Essential Duties and Responsibilities

• Lead the medical affairs strategy and tactics for Seralutinib and life cycle products.
• Design and execute an integrated medical and scientific affairs plan and scientific communications integrated with European Medical Affairs, Research, Marketing and Development to inform on positioning, therapeutic benefit, and product launch.
• Lead US communications to internal and external stakeholders including thought leader engagement; ad boards; medical conference exhibits and support.
• Collaborate with Chiesi’s commercial Medical Affairs team partnering on launch readiness in the US.
• Provide oversight of the US Commercial Medical Science Liaison team including supporting launch readiness.

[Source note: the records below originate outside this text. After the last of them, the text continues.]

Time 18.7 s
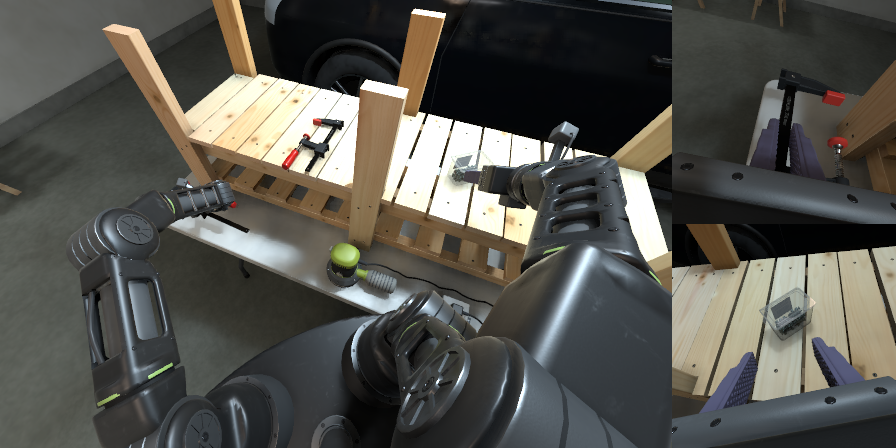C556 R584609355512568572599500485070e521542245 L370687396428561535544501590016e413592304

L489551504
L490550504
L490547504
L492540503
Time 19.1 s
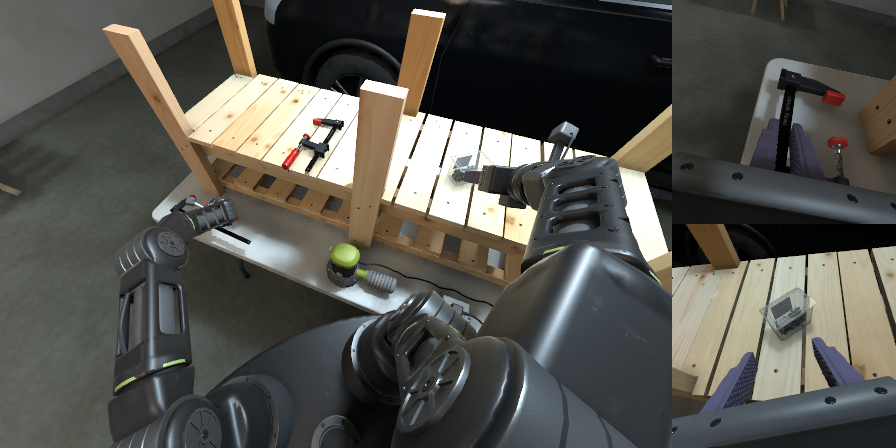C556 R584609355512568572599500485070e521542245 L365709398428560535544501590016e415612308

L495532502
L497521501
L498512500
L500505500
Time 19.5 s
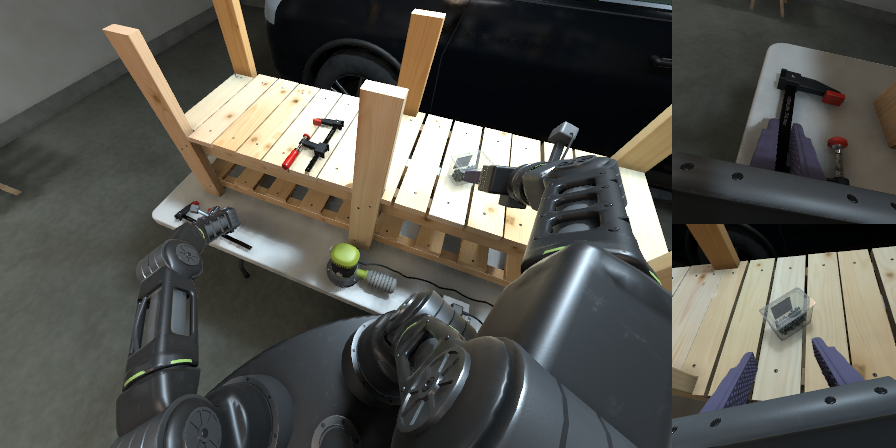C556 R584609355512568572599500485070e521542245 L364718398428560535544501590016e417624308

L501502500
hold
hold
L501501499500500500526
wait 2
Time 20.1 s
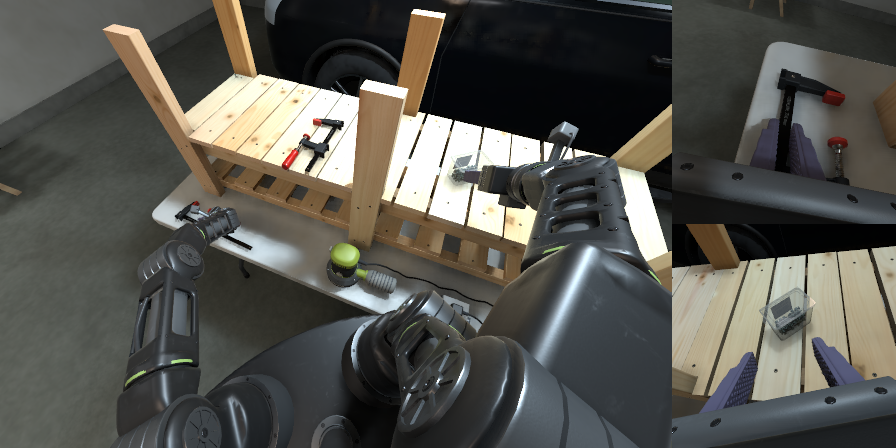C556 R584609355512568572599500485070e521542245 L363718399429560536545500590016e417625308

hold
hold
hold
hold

• Oversee the US Regional Medical Affairs team to support the clinical development studies of Seratlutinib in ILD-PH, PAH OLE & life cycle opportunities.
• Lead global publications activities collaborating with ROW Medical Affairs, Clinical, Translational Medicine and Commercial on strategy and messaging.

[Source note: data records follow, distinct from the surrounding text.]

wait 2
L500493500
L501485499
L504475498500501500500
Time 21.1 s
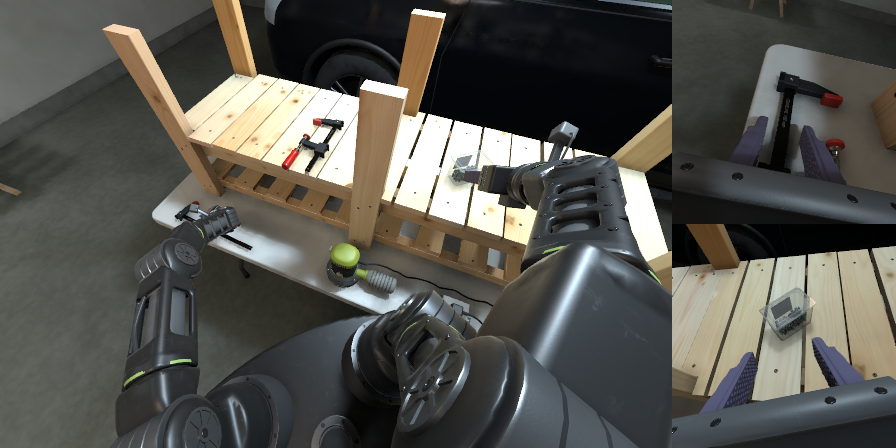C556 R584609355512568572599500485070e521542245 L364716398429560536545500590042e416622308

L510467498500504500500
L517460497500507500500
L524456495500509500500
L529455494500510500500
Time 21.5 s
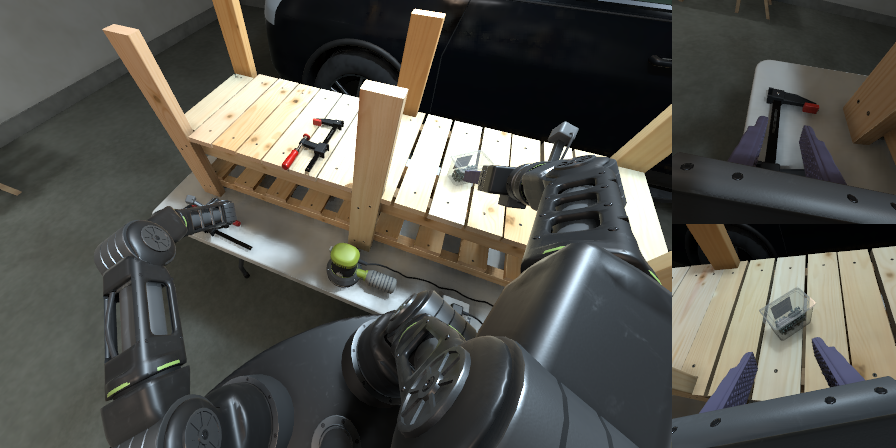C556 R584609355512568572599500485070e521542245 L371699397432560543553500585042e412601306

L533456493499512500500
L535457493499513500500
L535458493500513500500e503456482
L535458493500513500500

• Provide guidance and oversight of US patient advocacy efforts for Seralutinib in PAH, ILD-PH and other potential indications.

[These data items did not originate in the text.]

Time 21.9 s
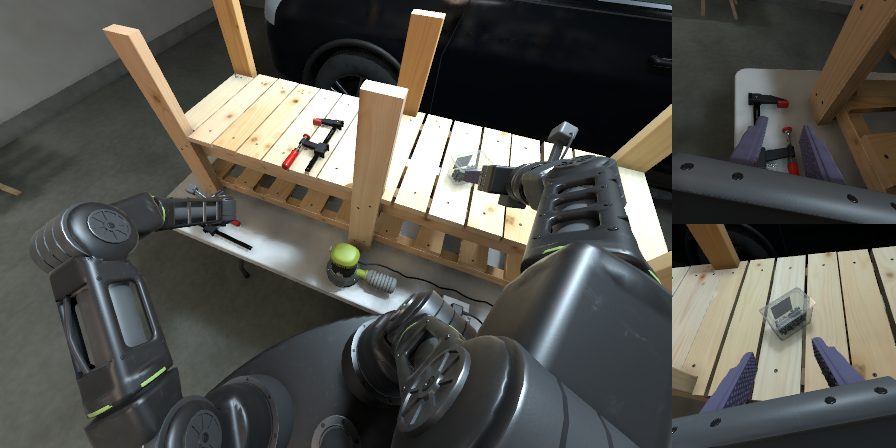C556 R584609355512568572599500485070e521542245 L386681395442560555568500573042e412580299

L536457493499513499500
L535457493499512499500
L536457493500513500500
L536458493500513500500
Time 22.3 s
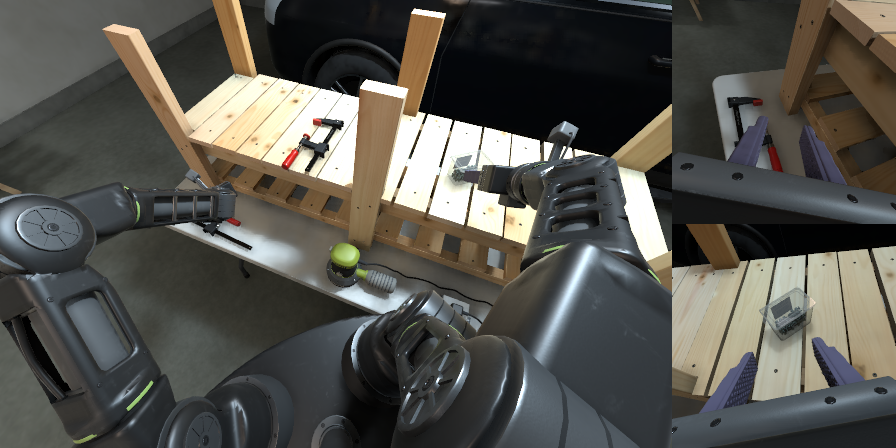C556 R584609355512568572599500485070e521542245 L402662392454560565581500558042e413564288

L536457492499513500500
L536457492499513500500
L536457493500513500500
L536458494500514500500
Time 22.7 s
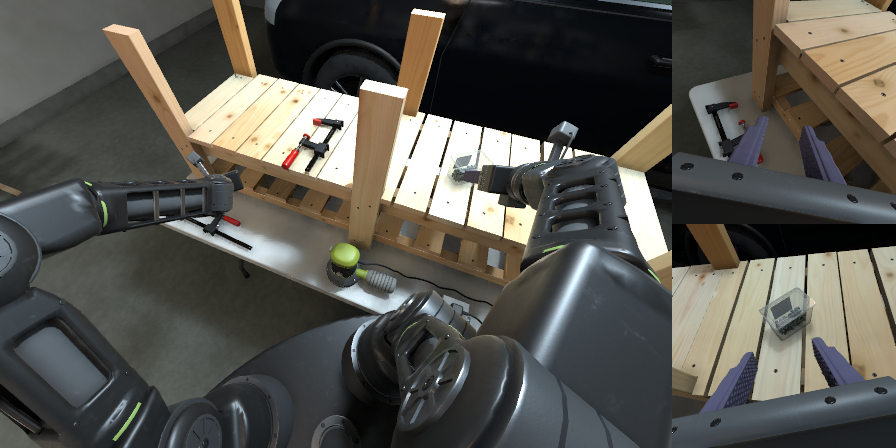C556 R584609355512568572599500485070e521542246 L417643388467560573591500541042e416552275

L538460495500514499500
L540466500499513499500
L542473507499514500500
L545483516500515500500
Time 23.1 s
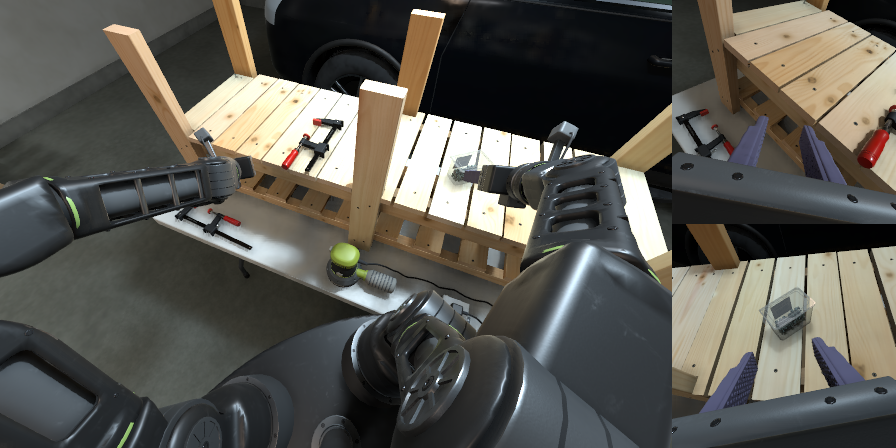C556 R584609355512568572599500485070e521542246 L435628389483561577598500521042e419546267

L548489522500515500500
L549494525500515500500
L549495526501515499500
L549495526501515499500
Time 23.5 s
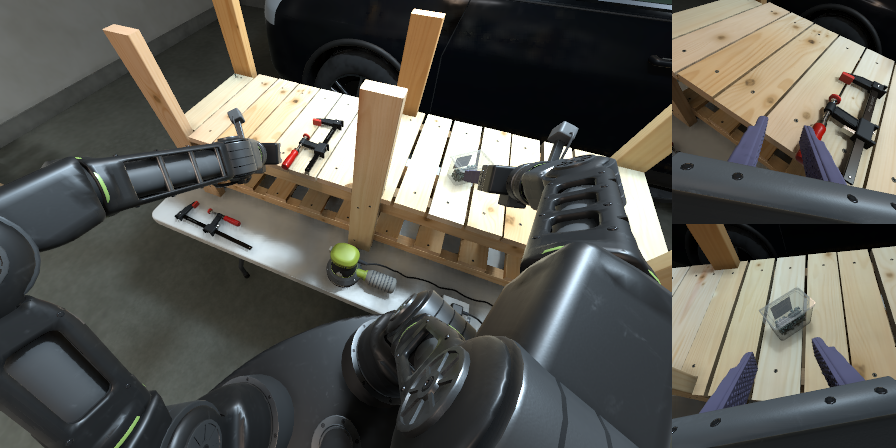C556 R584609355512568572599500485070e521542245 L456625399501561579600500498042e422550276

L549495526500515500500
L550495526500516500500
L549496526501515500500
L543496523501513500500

• Oversee the design and execution of US Phase 4, observational studies, registries, and real-world data projects.
• Support Health Economics and Outcomes Research (HEOR) studies in the US to demonstrate product value.
• Review, support, and monitor US based independent investigator-initiated studies and provide funding or drug supply if aligned with scientific and strategic goals.
• Provide leadership, direction, partnership, and support of the Launch Planning Team.
• Build and develop Medical Affairs team and infrastructure to support commercialization.
• Establish and lead the Medical Information and medical communications departments to ensure relevant scientific data is disseminated in a clear, compliant manner, supporting scientific and clinical programs.
• Manage and regularly meet with thought leaders and industry partners to support the successful execution of Scientific Medical Affairs tactics.

JOB QUALIFICATIONS

• Advanced scientific degree required (MD, PhD, or PharmD; MD preferred), with at least 15 years of progressive experience in the biotech or pharmaceutical industry, including a minimum of 5+ years in Medical Scientific Affairs.
• Minimum of 5+ years of leadership experience with demonstrated accountability across core Medical Affairs functions.
• 5+ years clinical experience in pulmonary arterial hypertension (PAH) or interstitial lung disease (ILD-PH) strongly preferred.
• Proven ability to lead, inspire, and develop high-performing, cross-functional medical and scientific teams in complex and evolving environments.
• Exceptional planning, organizational, interpersonal, and communication skills, including public speaking.
• Strong track record of navigating organizational change and aligning teams around evolving strategic priorities.
• Highly collaborative with strong emotional intelligence, organizational awareness, and the ability to build trust across diverse stakeholders.
• Strategic mindset with strong problem-solving and contingency-planning capabilities.
• People leadership excellence—proven ability to inspire and develop high-performing teams while modeling core values of teamwork, humility, respect, empowerment, agility, and disciplined execution.
• Exceptional interpersonal and collaboration skills; builds trust across scientific and business functions, navigates cultural and functional differences, and negotiates timelines and resources effectively.
• Demonstrated success in a matrixed, cross-functional environment, aligning interdisciplinary teams to shared objectives and delivering measurable results.
• Superior planning and organizational capabilities; independently drives projects forward, establishes and manages timelines and budgets, and maintains clear accountability.
• Outstanding written and verbal communication skills, with the ability to distill complex scientific and business information concisely and handle confidential materials with discretion.
• Hybrid work readiness (remote with periodic headquarters visits) and willingness to travel domestically and internationally up to 25%.

Gossamer Bio is committed to equal opportunity in the terms and conditions of employment for all employees and job applicants and complies with all applicable national, state and local laws governing nondiscrimination in employment.